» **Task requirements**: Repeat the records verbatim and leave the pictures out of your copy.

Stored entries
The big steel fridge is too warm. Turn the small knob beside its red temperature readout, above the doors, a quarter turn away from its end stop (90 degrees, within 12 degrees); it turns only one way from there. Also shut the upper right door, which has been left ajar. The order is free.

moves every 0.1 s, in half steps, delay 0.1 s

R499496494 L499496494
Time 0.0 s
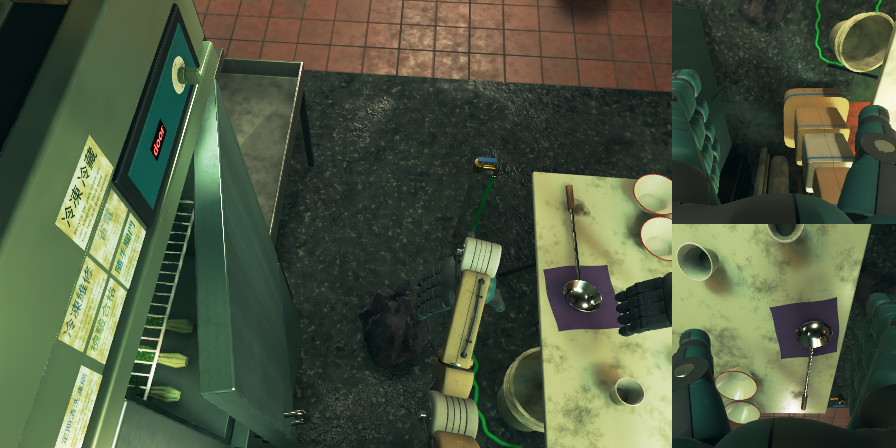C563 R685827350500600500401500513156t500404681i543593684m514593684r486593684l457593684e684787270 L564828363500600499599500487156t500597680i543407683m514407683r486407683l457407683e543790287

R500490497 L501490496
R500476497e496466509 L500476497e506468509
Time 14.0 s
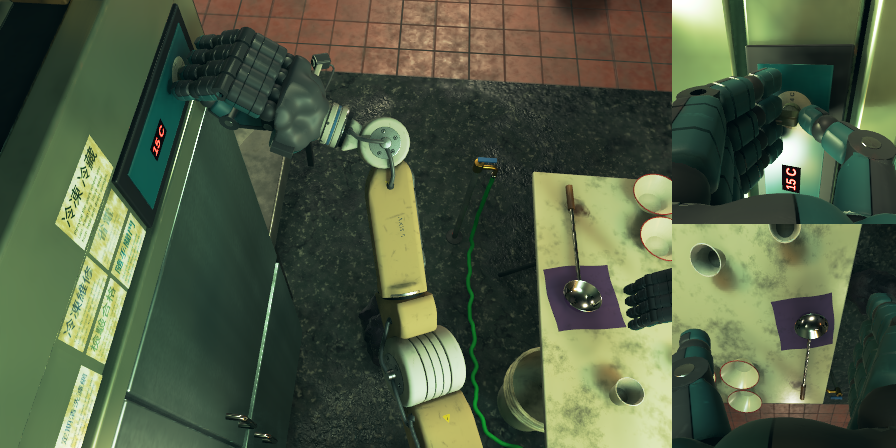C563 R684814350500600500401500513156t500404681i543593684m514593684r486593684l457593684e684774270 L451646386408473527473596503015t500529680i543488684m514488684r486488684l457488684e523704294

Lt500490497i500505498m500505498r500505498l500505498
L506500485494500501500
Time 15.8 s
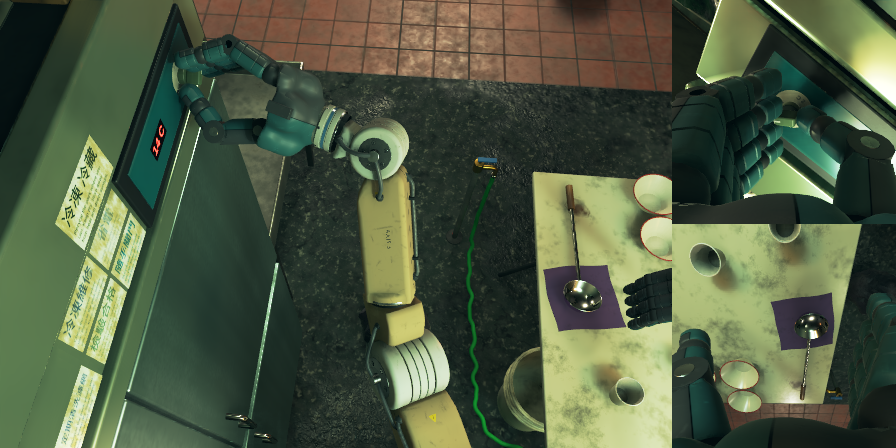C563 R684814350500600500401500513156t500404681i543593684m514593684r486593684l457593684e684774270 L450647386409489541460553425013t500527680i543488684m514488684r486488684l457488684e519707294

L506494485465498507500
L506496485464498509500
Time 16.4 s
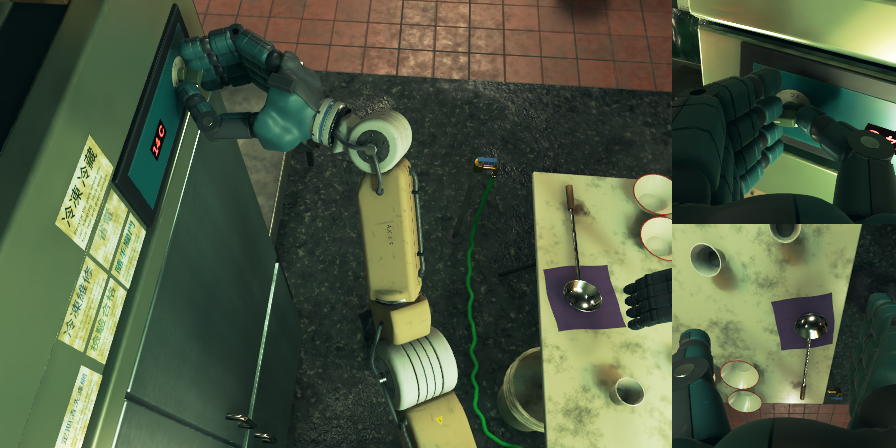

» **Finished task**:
The big steel fridge is too warm. Turn the small knob beside its red temperature readout, above the doors, a quarter turn away from its end stop (90 degrees, within 12 degrees); it turns only one way from there. Also shut the upper right door, which has been left ajar. The order is free.

moves every 0.1 s, in half steps, delay 0.1 s

R499496494 L499496494
Time 0.0 s
C563 R685827350500600500401500513156t500404681i543593684m514593684r486593684l457593684e684787270 L564828363500600499599500487156t500597680i543407683m514407683r486407683l457407683e543790287

R500490497 L501490496
R500476497e496466509 L500476497e506468509
Time 14.0 s
C563 R684814350500600500401500513156t500404681i543593684m514593684r486593684l457593684e684774270 L451646386408473527473596503015t500529680i543488684m514488684r486488684l457488684e523704294

Lt500490497i500505498m500505498r500505498l500505498
L506500485494500501500
Time 15.8 s
C563 R684814350500600500401500513156t500404681i543593684m514593684r486593684l457593684e684774270 L450647386409489541460553425013t500527680i543488684m514488684r486488684l457488684e519707294

L506494485465498507500
L506496485464498509500
Time 16.4 s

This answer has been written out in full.